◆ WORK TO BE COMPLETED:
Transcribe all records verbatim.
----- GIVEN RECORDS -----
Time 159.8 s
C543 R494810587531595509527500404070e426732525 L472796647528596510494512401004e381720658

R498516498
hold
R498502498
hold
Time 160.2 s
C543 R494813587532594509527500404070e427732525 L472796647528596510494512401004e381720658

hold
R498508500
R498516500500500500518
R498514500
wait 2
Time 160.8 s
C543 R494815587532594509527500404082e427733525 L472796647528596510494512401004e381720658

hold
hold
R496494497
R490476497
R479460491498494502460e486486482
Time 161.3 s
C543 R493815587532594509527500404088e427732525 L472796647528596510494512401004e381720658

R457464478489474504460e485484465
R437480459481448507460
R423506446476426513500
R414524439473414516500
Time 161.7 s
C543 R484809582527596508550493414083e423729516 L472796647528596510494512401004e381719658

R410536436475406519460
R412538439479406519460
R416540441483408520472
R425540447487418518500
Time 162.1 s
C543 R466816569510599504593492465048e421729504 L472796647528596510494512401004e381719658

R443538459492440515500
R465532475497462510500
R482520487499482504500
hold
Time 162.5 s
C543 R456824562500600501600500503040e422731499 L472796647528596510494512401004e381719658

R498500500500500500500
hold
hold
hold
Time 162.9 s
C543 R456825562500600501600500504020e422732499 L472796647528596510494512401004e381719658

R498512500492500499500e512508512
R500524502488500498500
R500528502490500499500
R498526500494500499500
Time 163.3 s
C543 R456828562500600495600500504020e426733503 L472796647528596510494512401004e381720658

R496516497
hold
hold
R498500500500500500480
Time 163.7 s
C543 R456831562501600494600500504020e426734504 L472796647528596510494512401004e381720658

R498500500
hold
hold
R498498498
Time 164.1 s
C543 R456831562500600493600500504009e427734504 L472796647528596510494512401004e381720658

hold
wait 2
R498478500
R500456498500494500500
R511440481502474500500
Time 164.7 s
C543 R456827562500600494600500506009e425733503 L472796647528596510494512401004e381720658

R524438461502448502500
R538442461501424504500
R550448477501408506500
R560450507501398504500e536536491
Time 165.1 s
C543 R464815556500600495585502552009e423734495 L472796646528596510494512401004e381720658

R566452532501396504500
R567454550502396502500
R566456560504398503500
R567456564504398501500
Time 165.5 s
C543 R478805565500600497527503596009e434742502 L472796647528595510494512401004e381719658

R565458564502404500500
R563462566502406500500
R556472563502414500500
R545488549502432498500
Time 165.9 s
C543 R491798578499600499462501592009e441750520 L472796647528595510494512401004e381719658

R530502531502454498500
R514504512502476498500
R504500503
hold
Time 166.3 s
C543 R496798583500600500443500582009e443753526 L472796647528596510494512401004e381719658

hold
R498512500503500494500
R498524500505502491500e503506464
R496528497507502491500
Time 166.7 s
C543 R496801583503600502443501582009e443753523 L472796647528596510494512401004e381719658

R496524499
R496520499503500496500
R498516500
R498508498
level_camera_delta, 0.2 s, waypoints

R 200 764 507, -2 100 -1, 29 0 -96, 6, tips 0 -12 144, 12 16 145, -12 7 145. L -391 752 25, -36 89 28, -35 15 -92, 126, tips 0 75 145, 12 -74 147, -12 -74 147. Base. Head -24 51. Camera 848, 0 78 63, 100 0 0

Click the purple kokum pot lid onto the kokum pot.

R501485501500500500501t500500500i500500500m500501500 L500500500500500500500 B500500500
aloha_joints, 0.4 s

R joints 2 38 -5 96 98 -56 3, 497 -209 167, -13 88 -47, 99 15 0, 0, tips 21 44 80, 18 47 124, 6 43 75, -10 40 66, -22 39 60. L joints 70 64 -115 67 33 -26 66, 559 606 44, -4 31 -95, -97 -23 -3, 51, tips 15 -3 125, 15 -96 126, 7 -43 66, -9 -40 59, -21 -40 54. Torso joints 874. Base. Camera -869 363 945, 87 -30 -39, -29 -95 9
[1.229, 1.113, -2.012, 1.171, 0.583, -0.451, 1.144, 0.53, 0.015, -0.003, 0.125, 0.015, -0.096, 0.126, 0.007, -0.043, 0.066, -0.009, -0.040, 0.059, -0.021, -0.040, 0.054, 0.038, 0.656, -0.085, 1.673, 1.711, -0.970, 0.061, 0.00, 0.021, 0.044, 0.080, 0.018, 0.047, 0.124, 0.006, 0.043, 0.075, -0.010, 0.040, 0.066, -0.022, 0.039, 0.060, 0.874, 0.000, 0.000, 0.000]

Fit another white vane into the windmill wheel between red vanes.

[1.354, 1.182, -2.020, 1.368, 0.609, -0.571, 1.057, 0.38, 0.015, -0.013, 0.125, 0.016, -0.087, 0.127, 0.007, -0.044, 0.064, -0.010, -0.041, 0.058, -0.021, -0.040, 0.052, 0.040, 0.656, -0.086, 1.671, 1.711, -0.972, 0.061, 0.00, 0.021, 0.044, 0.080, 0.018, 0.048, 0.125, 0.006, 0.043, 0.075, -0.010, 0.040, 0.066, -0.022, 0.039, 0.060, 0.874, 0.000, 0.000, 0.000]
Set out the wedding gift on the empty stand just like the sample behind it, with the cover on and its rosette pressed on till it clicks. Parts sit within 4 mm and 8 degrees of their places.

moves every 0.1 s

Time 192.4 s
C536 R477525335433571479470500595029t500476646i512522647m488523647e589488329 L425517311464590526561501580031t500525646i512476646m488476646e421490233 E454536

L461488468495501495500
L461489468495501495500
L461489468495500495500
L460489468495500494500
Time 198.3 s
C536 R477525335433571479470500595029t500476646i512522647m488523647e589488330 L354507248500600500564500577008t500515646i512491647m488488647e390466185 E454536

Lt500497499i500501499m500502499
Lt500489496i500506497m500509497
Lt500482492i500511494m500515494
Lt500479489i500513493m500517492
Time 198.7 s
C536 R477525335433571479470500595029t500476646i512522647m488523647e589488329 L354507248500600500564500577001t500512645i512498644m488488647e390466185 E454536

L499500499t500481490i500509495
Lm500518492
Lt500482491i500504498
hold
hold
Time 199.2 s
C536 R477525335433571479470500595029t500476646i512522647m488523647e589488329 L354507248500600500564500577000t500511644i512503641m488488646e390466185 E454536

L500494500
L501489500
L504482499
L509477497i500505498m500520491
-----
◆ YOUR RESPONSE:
Time 159.8 s
C543 R494810587531595509527500404070e426732525 L472796647528596510494512401004e381720658

R498516498
hold
R498502498
hold
Time 160.2 s
C543 R494813587532594509527500404070e427732525 L472796647528596510494512401004e381720658

hold
R498508500
R498516500500500500518
R498514500
wait 2
Time 160.8 s
C543 R494815587532594509527500404082e427733525 L472796647528596510494512401004e381720658

hold
hold
R496494497
R490476497
R479460491498494502460e486486482
Time 161.3 s
C543 R493815587532594509527500404088e427732525 L472796647528596510494512401004e381720658

R457464478489474504460e485484465
R437480459481448507460
R423506446476426513500
R414524439473414516500
Time 161.7 s
C543 R484809582527596508550493414083e423729516 L472796647528596510494512401004e381719658

R410536436475406519460
R412538439479406519460
R416540441483408520472
R425540447487418518500
Time 162.1 s
C543 R466816569510599504593492465048e421729504 L472796647528596510494512401004e381719658

R443538459492440515500
R465532475497462510500
R482520487499482504500
hold
Time 162.5 s
C543 R456824562500600501600500503040e422731499 L472796647528596510494512401004e381719658

R498500500500500500500
hold
hold
hold
Time 162.9 s
C543 R456825562500600501600500504020e422732499 L472796647528596510494512401004e381719658

R498512500492500499500e512508512
R500524502488500498500
R500528502490500499500
R498526500494500499500
Time 163.3 s
C543 R456828562500600495600500504020e426733503 L472796647528596510494512401004e381720658

R496516497
hold
hold
R498500500500500500480
Time 163.7 s
C543 R456831562501600494600500504020e426734504 L472796647528596510494512401004e381720658

R498500500
hold
hold
R498498498
Time 164.1 s
C543 R456831562500600493600500504009e427734504 L472796647528596510494512401004e381720658

hold
wait 2
R498478500
R500456498500494500500
R511440481502474500500
Time 164.7 s
C543 R456827562500600494600500506009e425733503 L472796647528596510494512401004e381720658

R524438461502448502500
R538442461501424504500
R550448477501408506500
R560450507501398504500e536536491
Time 165.1 s
C543 R464815556500600495585502552009e423734495 L472796646528596510494512401004e381720658

R566452532501396504500
R567454550502396502500
R566456560504398503500
R567456564504398501500
Time 165.5 s
C543 R478805565500600497527503596009e434742502 L472796647528595510494512401004e381719658

R565458564502404500500
R563462566502406500500
R556472563502414500500
R545488549502432498500
Time 165.9 s
C543 R491798578499600499462501592009e441750520 L472796647528595510494512401004e381719658

R530502531502454498500
R514504512502476498500
R504500503
hold
Time 166.3 s
C543 R496798583500600500443500582009e443753526 L472796647528596510494512401004e381719658

hold
R498512500503500494500
R498524500505502491500e503506464
R496528497507502491500
Time 166.7 s
C543 R496801583503600502443501582009e443753523 L472796647528596510494512401004e381719658

R496524499
R496520499503500496500
R498516500
R498508498
level_camera_delta, 0.2 s, waypoints

R 200 764 507, -2 100 -1, 29 0 -96, 6, tips 0 -12 144, 12 16 145, -12 7 145. L -391 752 25, -36 89 28, -35 15 -92, 126, tips 0 75 145, 12 -74 147, -12 -74 147. Base. Head -24 51. Camera 848, 0 78 63, 100 0 0

Click the purple kokum pot lid onto the kokum pot.

R501485501500500500501t500500500i500500500m500501500 L500500500500500500500 B500500500
aloha_joints, 0.4 s

R joints 2 38 -5 96 98 -56 3, 497 -209 167, -13 88 -47, 99 15 0, 0, tips 21 44 80, 18 47 124, 6 43 75, -10 40 66, -22 39 60. L joints 70 64 -115 67 33 -26 66, 559 606 44, -4 31 -95, -97 -23 -3, 51, tips 15 -3 125, 15 -96 126, 7 -43 66, -9 -40 59, -21 -40 54. Torso joints 874. Base. Camera -869 363 945, 87 -30 -39, -29 -95 9
[1.229, 1.113, -2.012, 1.171, 0.583, -0.451, 1.144, 0.53, 0.015, -0.003, 0.125, 0.015, -0.096, 0.126, 0.007, -0.043, 0.066, -0.009, -0.040, 0.059, -0.021, -0.040, 0.054, 0.038, 0.656, -0.085, 1.673, 1.711, -0.970, 0.061, 0.00, 0.021, 0.044, 0.080, 0.018, 0.047, 0.124, 0.006, 0.043, 0.075, -0.010, 0.040, 0.066, -0.022, 0.039, 0.060, 0.874, 0.000, 0.000, 0.000]

Fit another white vane into the windmill wheel between red vanes.

[1.354, 1.182, -2.020, 1.368, 0.609, -0.571, 1.057, 0.38, 0.015, -0.013, 0.125, 0.016, -0.087, 0.127, 0.007, -0.044, 0.064, -0.010, -0.041, 0.058, -0.021, -0.040, 0.052, 0.040, 0.656, -0.086, 1.671, 1.711, -0.972, 0.061, 0.00, 0.021, 0.044, 0.080, 0.018, 0.048, 0.125, 0.006, 0.043, 0.075, -0.010, 0.040, 0.066, -0.022, 0.039, 0.060, 0.874, 0.000, 0.000, 0.000]
Set out the wedding gift on the empty stand just like the sample behind it, with the cover on and its rosette pressed on till it clicks. Parts sit within 4 mm and 8 degrees of their places.

moves every 0.1 s

Time 192.4 s
C536 R477525335433571479470500595029t500476646i512522647m488523647e589488329 L425517311464590526561501580031t500525646i512476646m488476646e421490233 E454536

L461488468495501495500
L461489468495501495500
L461489468495500495500
L460489468495500494500
Time 198.3 s
C536 R477525335433571479470500595029t500476646i512522647m488523647e589488330 L354507248500600500564500577008t500515646i512491647m488488647e390466185 E454536

Lt500497499i500501499m500502499
Lt500489496i500506497m500509497
Lt500482492i500511494m500515494
Lt500479489i500513493m500517492
Time 198.7 s
C536 R477525335433571479470500595029t500476646i512522647m488523647e589488329 L354507248500600500564500577001t500512645i512498644m488488647e390466185 E454536

L499500499t500481490i500509495
Lm500518492
Lt500482491i500504498
hold
hold
Time 199.2 s
C536 R477525335433571479470500595029t500476646i512522647m488523647e589488329 L354507248500600500564500577000t500511644i512503641m488488646e390466185 E454536

L500494500
L501489500
L504482499
L509477497i500505498m500520491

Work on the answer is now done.